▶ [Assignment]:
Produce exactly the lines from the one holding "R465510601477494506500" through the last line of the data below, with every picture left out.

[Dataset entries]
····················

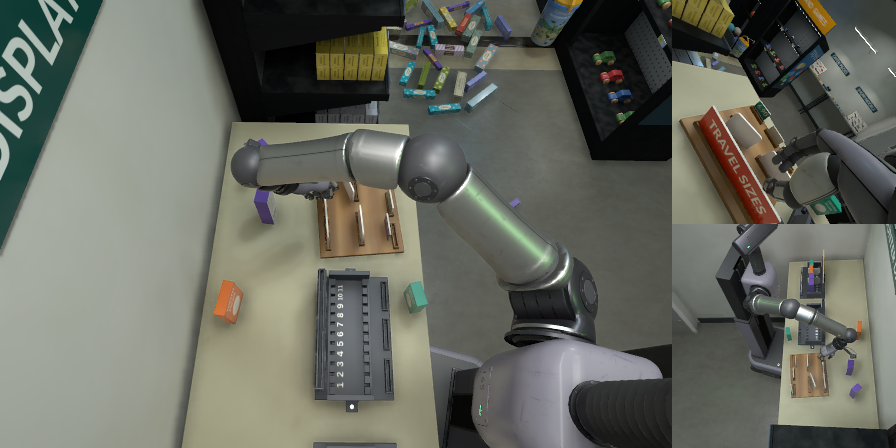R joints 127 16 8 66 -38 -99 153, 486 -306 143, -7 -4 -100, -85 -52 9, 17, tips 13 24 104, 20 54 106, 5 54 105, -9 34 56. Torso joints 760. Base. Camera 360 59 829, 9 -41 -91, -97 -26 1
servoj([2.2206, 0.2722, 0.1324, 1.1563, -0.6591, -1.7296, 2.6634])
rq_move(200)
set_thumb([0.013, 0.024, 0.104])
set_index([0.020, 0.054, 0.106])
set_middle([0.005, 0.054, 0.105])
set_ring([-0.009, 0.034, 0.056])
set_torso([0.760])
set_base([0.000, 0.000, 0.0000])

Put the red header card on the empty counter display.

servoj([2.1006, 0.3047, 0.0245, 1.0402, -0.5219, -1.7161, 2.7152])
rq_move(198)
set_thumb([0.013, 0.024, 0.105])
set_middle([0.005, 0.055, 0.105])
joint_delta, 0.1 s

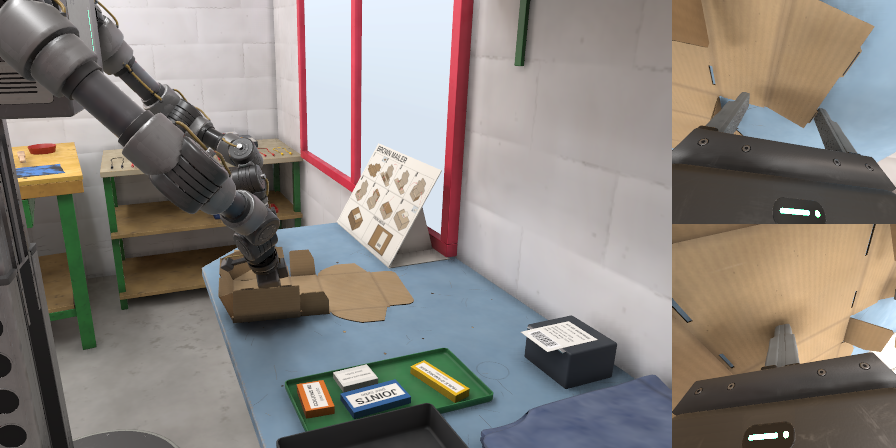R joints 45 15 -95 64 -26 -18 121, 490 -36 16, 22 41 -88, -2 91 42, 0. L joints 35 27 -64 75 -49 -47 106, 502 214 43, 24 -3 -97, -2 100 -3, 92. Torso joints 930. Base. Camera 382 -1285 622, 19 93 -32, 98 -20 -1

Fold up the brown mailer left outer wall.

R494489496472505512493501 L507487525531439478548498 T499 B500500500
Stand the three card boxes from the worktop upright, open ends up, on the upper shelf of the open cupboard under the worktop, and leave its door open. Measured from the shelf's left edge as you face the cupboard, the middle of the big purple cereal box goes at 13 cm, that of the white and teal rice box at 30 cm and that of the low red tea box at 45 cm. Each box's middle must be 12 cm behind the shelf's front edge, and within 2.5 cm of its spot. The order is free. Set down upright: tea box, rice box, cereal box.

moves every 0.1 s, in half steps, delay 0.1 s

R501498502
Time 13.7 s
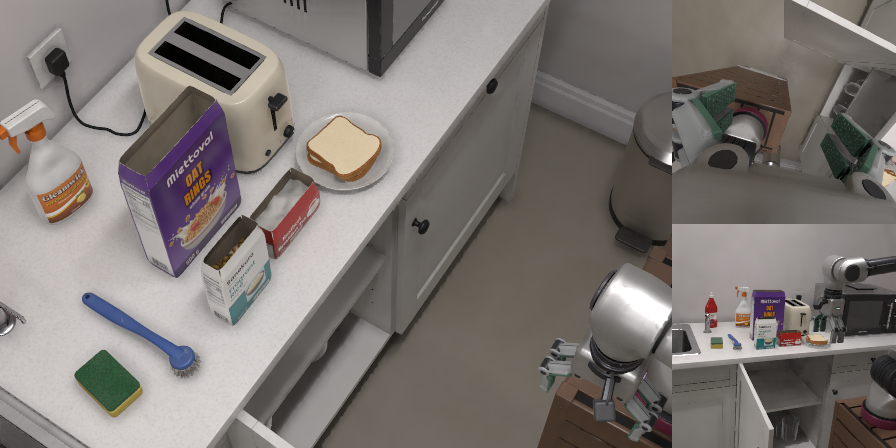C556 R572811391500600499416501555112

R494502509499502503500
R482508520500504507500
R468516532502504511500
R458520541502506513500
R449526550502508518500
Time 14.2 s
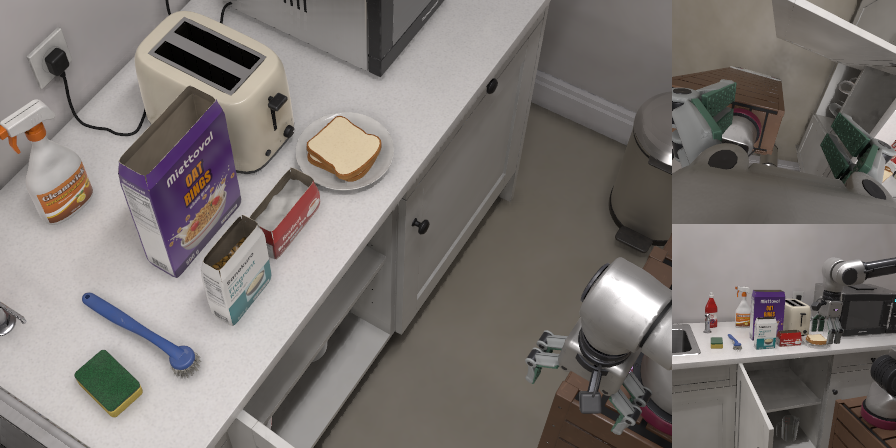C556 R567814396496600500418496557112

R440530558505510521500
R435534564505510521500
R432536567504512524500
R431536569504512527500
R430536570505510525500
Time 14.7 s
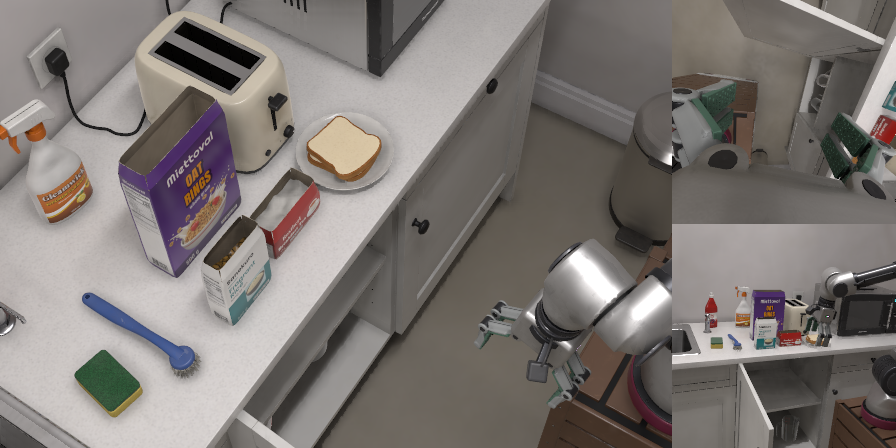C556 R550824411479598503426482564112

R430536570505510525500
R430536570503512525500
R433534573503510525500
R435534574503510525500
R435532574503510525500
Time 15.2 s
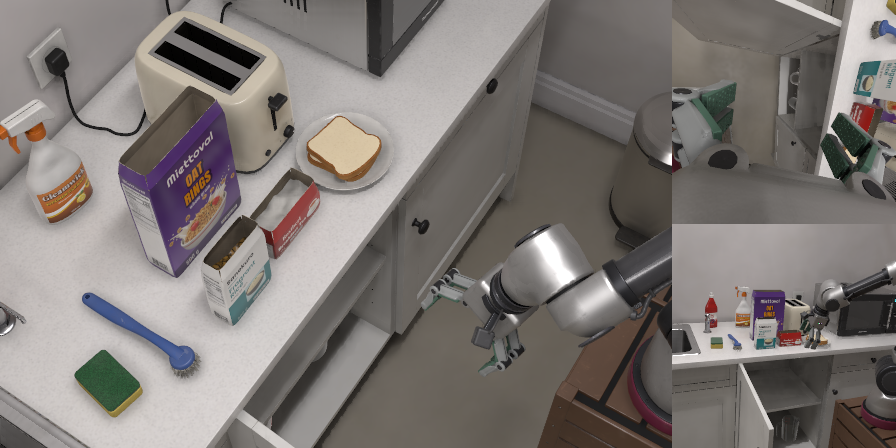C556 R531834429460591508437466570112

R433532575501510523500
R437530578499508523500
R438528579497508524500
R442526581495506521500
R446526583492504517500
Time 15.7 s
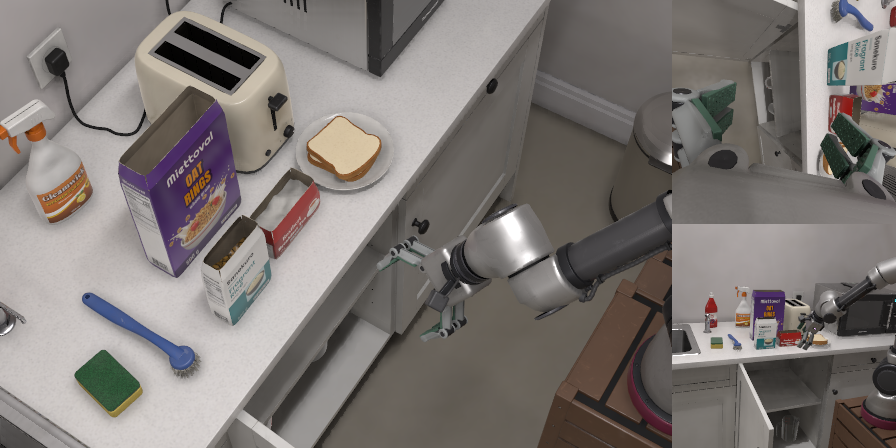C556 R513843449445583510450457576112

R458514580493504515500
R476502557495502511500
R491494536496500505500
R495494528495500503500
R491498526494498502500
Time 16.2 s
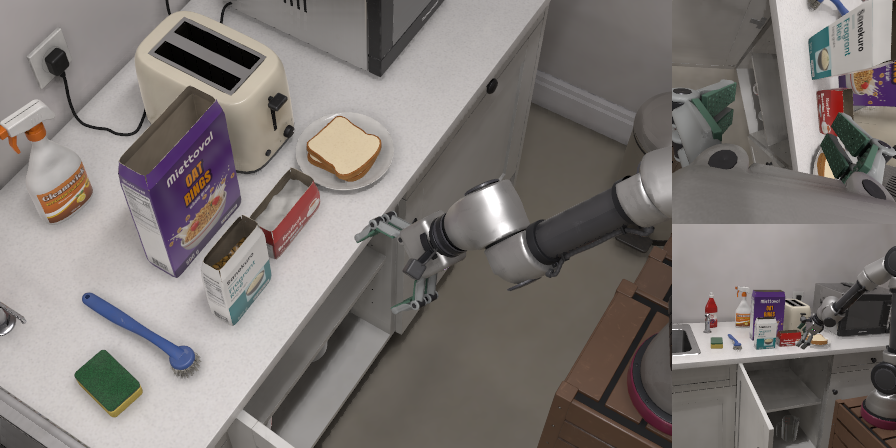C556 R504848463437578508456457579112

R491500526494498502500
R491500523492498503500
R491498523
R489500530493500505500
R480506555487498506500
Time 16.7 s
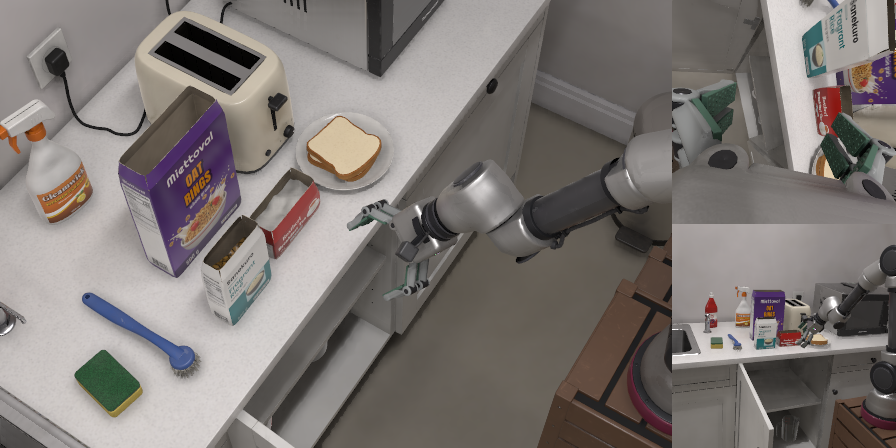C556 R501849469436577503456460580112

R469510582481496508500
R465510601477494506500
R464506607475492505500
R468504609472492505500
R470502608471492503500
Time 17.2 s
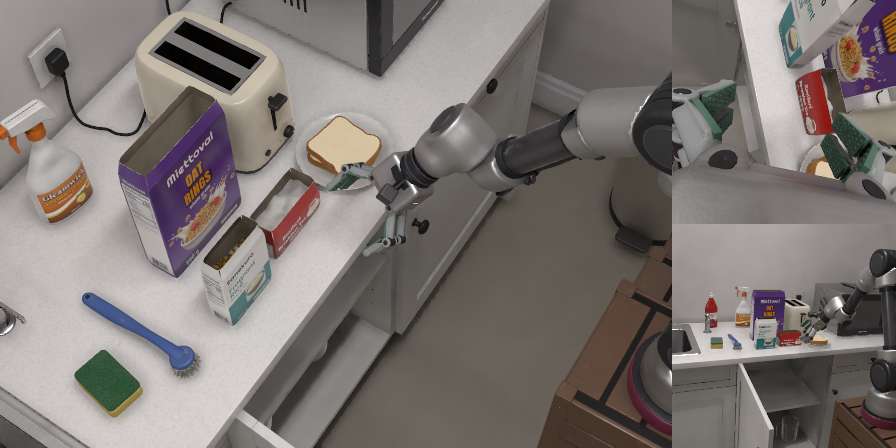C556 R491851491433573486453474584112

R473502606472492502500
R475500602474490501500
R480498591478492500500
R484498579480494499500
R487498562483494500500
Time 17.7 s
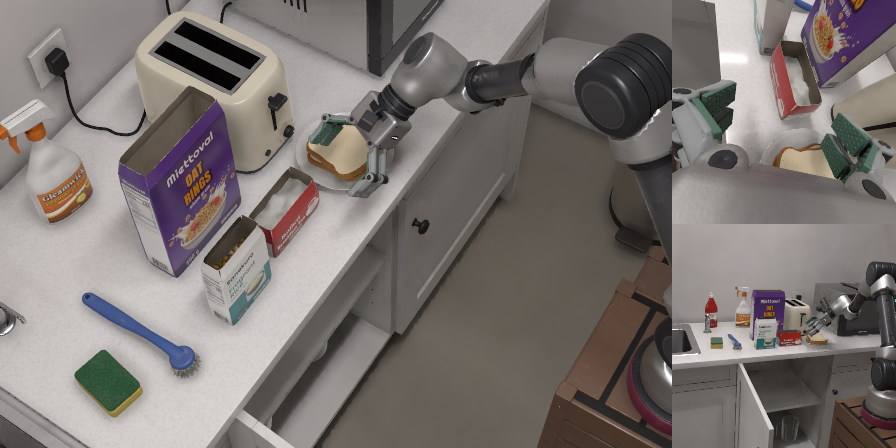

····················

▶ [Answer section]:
R465510601477494506500
R464506607475492505500
R468504609472492505500
R470502608471492503500
Time 17.2 s
C556 R491851491433573486453474584112

R473502606472492502500
R475500602474490501500
R480498591478492500500
R484498579480494499500
R487498562483494500500
Time 17.7 s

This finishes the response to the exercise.